When the bank sells mortgages, it does so under a system of covenants and representations, which basically require the bank to take back loans that are not properly documented and evaluated. So, for example, if a loan defaults almost immediately after initiation, the bank is going to be stuck with it or get it back. Likewise, if the loan later defaults and loss review at the buyer turns up an erroneous original verifications of income, or bad DTIs, or misrepresentations of income, or a funky appraisal, the bank gets its bouncing baby back. If the buyer doesn't review on default but MI is involved, the mortgage insurance company does review.
Further, the fundamental structure of Fannie-type mortgage securities was the pass-through, in which Fannie bought back defaulted loans from the investment pool. The way this system evolved tended to maximize longevity of players and accountability of players. To preserve access to Fannie, one generally anted up when asked to do so. And the same was true for the title insurance company, etc. In general, it was a trust-based system with a lot of accountability for the end results. The aggregator (the GSE) took nearly full responsibility for the outcome and passed that responsibility back down the line.
In this system, the profit of each counterparty largely depends on meeting mutual commitments (sustaining line of business) plus controlling one's own risks. Management of risks is independent. If one of the companies becomes financially unstable, it will lose business rapidly and pose potential losses to the other parties, so company "certification", whether formal or informal, tends to take place at several levels. Adequate capitalization is one of the prerequisites for maintaining your business relationships. The system as a whole is much bigger than any one bank or company, so participants can fail or be shuffled off to pasture without rocking the entire system.
As it ended up in the GLB era of bright and shining financial innovation:
Investment bank buys holding company.
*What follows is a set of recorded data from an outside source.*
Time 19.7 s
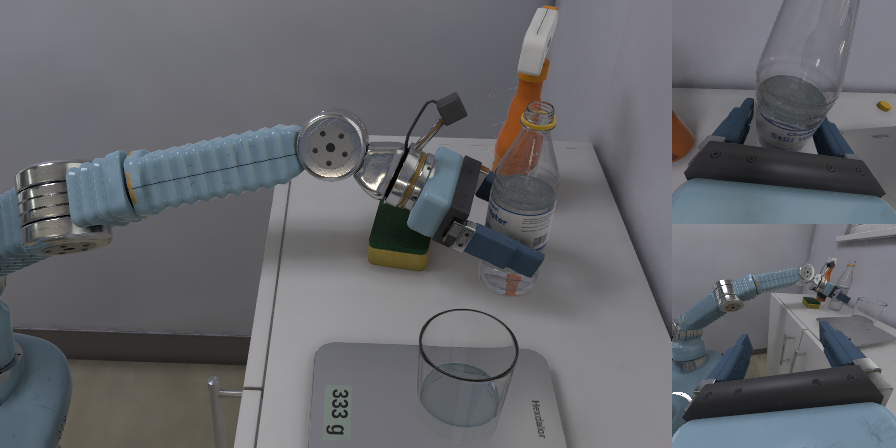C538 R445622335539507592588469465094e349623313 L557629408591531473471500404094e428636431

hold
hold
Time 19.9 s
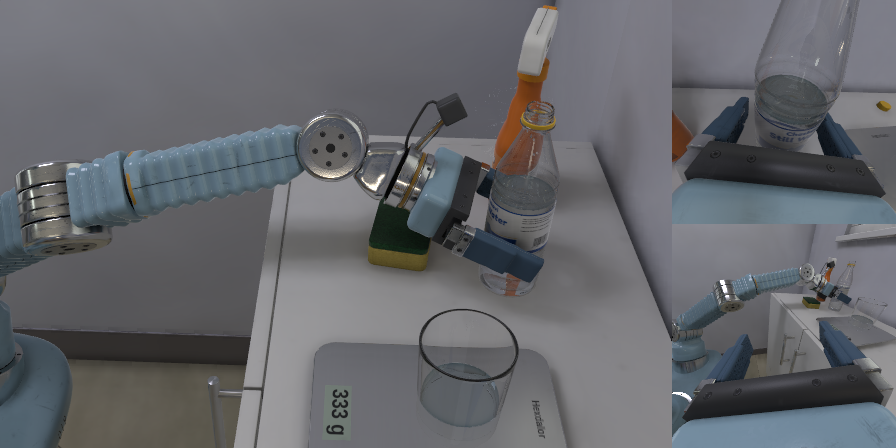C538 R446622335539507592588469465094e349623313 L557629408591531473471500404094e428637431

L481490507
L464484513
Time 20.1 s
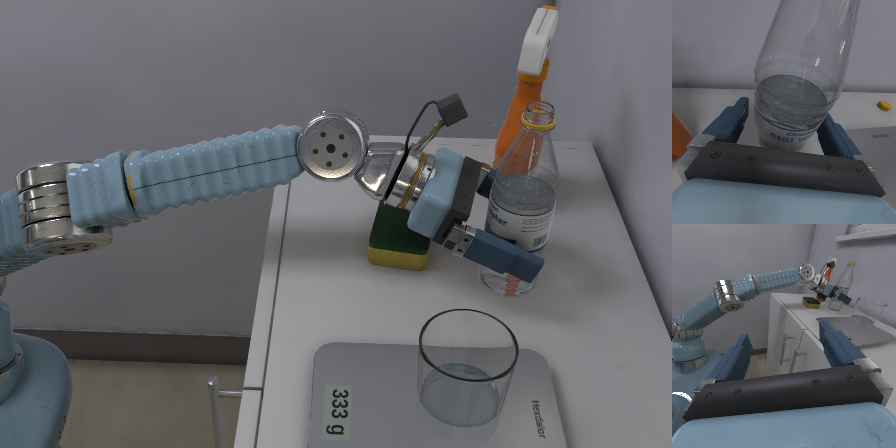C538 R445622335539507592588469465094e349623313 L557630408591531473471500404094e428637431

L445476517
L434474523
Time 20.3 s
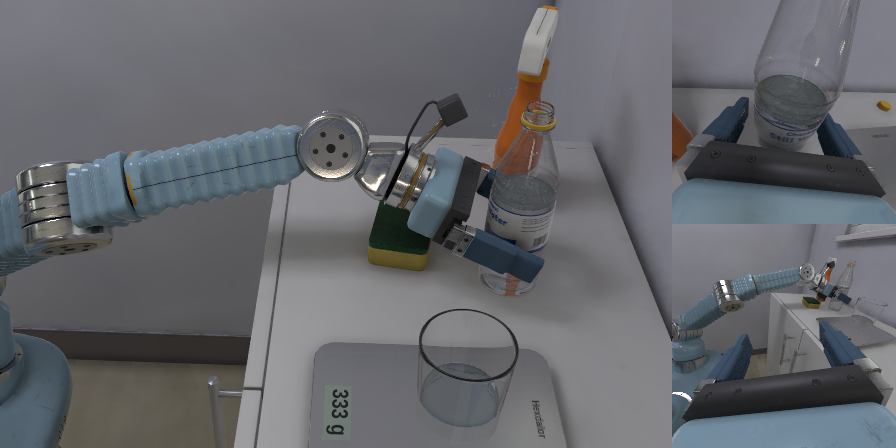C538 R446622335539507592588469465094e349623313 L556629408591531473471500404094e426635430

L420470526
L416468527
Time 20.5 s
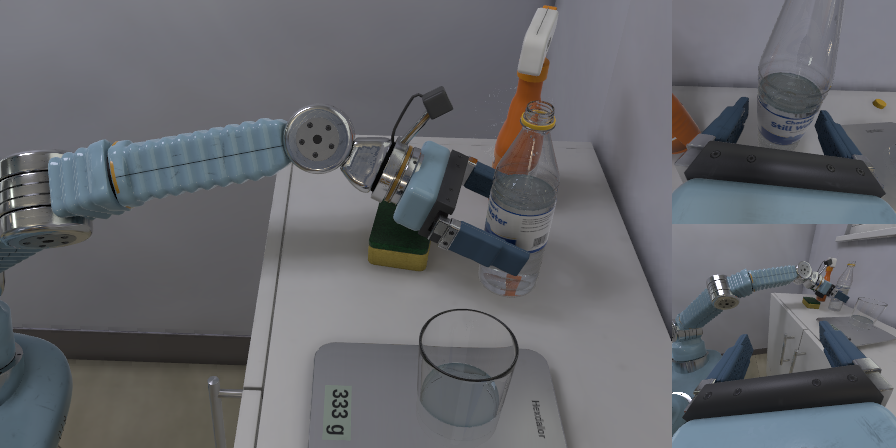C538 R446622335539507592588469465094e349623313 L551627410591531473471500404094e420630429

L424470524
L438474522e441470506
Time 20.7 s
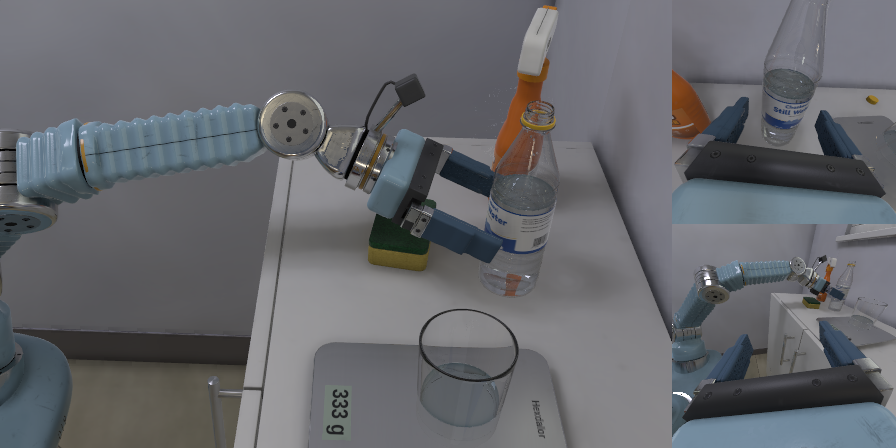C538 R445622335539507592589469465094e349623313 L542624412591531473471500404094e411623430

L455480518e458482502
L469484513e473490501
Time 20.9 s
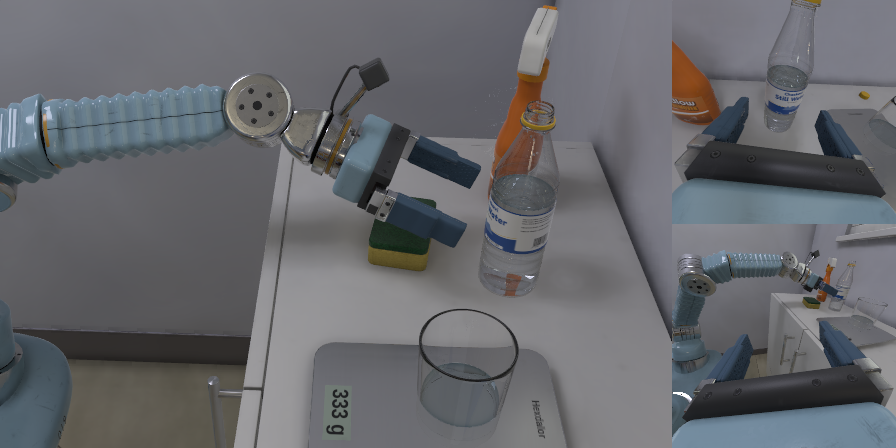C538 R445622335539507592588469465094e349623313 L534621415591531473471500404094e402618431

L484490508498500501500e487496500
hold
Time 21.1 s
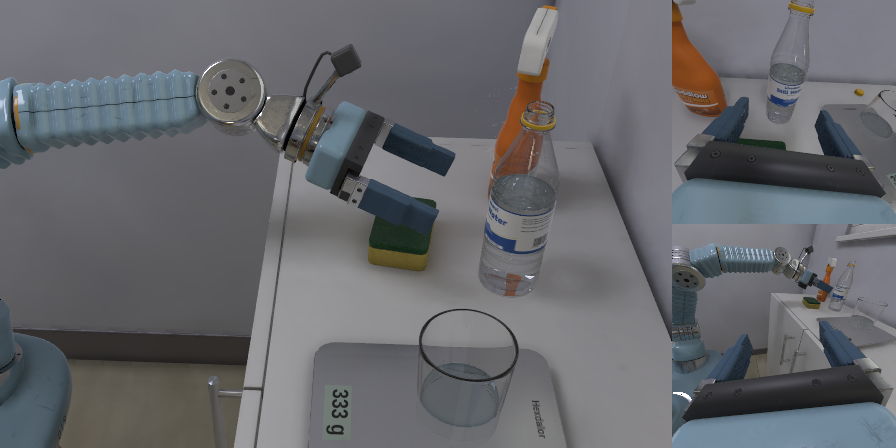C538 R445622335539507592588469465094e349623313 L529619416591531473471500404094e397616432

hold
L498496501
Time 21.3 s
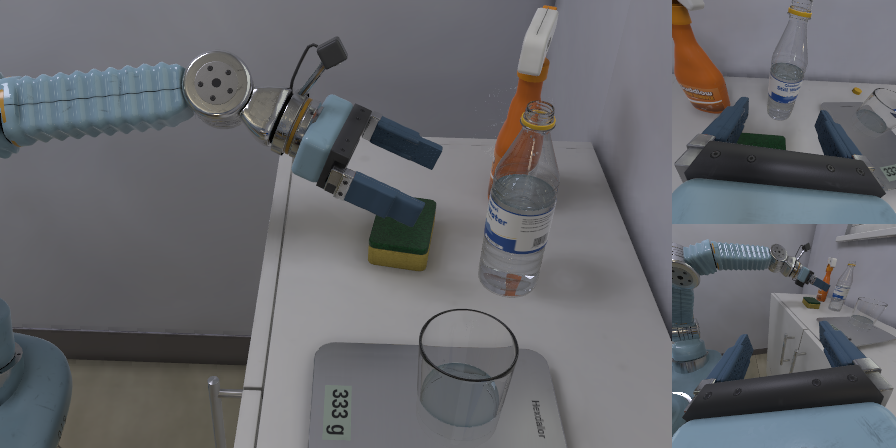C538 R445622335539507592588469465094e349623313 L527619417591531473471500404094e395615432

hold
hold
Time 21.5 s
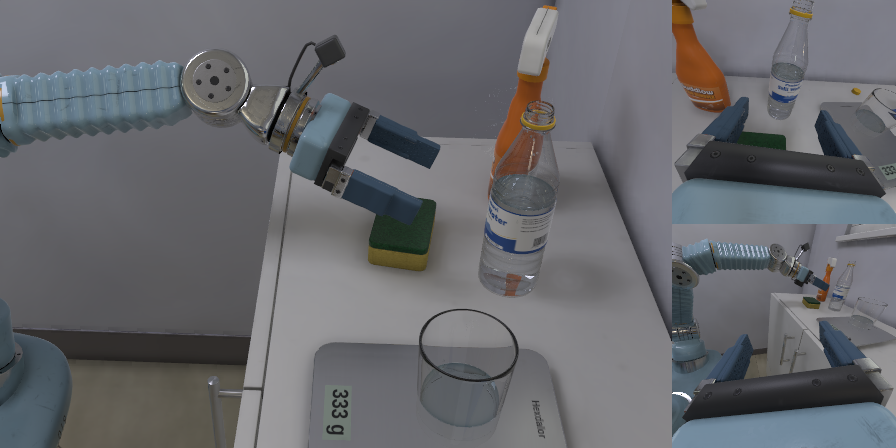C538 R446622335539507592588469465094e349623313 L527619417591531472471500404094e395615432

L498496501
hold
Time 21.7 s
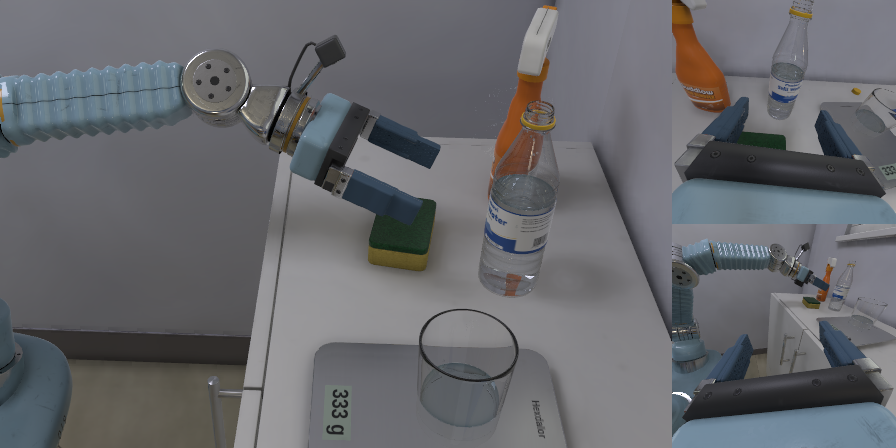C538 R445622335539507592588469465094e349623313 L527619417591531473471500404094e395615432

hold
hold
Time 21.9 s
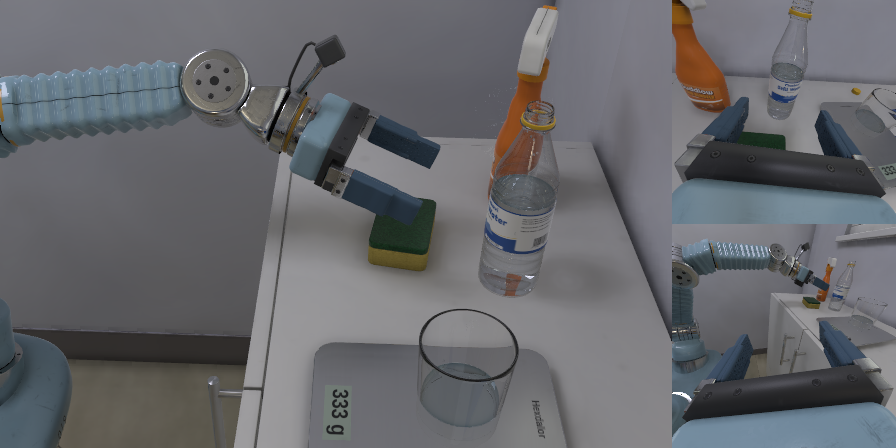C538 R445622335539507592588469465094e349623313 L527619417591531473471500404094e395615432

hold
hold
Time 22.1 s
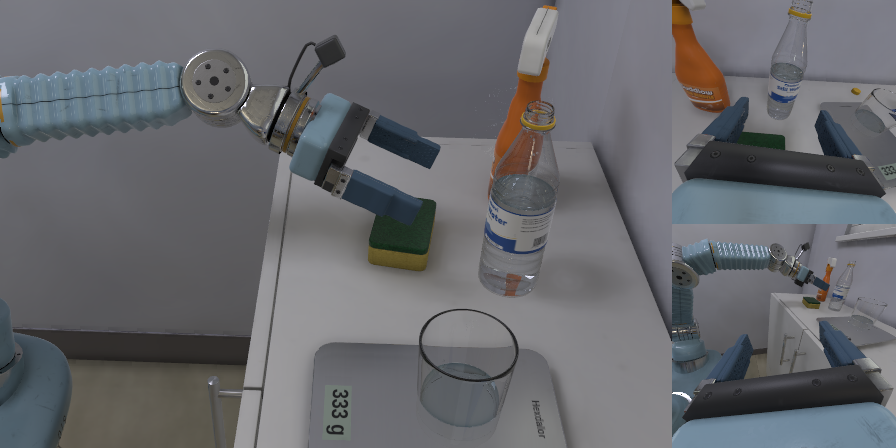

Holding company owns a bank and a bunch of mortgage companies that are non-banks, an insurance company, a title firm, and an outfit that contracts for appraisals. In addition, IB wants to maximize profits, so it sets up a subprime servicing company of its own. IB will generate mortgages through this origination arm, plus securitize them, plus write interest rate swaps on the resulting securities. In order to get large enough pools of mortgages, the IB also buys from other such non-bank companies and banks. In order for the banks to get enough mortgages to sell, many of the banks do wholesale mortgages, buying loans from mortgage brokers to sell through to the aggregators.
Note that the IB gets profit from virtually every step in this process. When one leg of it fails, it can plausibly argue that it is merely moving money from one arm to another. Further, the eventual investment product does not truly protect the investors. Unlike the old-fashioned, non-innovative, Fannie pass-through mortgage bond, buyers of the resulting tranched bonds do accept the risk of default in most circumstances.